In data frames and spreadsheets, all data is presented together in one large table with many rows and columns. This means that the data is accessible in one location but has the disadvantage that the same values may be repeated multiple times, resulting in bloated tables with redundant data. In the worst case scenario, a data frame may have many rows and columns but only a single value different in each row.
Relational databases, on the other hand, do not keep all data together but split it into multiple smaller tables. That separation into sub-tables has several advantages:
- all information is stored only once, avoiding repetition and conserving memory
- all information is updated only once and in one place, improving consistency and avoiding errors that may result from updating the same value in multiple locations
- all information is organized by topic and segmented into smaller tables that are easier to handle
Separation of data, thus, helps with data quality, and explains the continuing popularity of relational databases in production-level data management.

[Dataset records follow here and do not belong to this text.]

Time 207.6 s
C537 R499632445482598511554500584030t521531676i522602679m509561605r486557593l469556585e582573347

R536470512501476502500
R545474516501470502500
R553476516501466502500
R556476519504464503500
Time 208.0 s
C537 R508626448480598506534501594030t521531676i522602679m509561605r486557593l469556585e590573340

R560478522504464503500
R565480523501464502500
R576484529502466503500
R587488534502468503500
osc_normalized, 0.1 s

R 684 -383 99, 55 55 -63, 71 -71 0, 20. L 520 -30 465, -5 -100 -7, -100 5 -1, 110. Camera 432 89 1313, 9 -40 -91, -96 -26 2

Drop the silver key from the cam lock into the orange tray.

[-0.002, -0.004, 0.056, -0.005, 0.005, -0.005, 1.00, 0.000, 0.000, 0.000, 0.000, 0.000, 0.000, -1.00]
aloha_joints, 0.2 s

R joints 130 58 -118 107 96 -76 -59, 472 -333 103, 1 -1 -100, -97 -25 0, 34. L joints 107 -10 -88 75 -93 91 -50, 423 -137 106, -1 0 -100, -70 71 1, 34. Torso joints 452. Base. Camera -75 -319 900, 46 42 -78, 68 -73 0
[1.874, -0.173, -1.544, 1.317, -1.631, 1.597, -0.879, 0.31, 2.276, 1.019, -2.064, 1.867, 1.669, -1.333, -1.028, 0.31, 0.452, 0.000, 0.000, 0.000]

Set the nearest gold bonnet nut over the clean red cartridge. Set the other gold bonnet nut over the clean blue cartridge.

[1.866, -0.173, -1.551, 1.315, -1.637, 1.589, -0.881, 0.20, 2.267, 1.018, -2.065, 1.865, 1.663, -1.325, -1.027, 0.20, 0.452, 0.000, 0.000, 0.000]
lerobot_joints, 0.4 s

The downside of this approach is that it is harder to merge together information from different data sources and to identify which entities refer to the same object, a common task when modelling or plotting data. To be mapped uniquely, the entities would need to be designated as keys, and the separate tables collated together through a process called joining.
In R, there already exist packages that support handling inter-linked tables but the code is complex and requires multiple command sequences. The goal of the {dm} package is to simplify the data management processes in R while keeping the advantages of relational data models and the core concept of splitting one table into multiple tables. In this way, you can have the best of both worlds: manage your data as a collection of linked tables, then flatten multiple tables into one for an analysis with {dplyr} or other packages, on an as-needed basis.
Although {dm} is built upon relational data models, it is not a database itself. It can work transparently with both relational database systems and in-memory data, and copy data from and to databases.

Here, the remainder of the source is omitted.